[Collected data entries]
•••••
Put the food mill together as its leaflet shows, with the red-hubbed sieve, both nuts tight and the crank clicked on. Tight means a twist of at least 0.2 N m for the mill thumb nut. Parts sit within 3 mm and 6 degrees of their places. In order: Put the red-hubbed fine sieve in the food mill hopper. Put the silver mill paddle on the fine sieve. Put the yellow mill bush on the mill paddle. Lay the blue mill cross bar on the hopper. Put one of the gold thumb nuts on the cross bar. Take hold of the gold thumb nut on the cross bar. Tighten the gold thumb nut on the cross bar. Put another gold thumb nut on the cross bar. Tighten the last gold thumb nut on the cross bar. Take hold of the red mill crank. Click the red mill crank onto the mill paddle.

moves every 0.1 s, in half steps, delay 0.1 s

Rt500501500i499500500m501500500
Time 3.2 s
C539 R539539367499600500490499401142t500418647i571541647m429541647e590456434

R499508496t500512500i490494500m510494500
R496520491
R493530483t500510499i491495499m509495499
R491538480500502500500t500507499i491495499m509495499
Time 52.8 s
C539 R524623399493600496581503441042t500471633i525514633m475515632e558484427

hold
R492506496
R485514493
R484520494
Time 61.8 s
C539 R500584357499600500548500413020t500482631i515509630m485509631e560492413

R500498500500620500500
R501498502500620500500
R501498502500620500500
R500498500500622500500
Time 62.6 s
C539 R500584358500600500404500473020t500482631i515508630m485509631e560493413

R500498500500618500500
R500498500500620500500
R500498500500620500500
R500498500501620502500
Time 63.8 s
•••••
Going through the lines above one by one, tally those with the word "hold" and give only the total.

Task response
2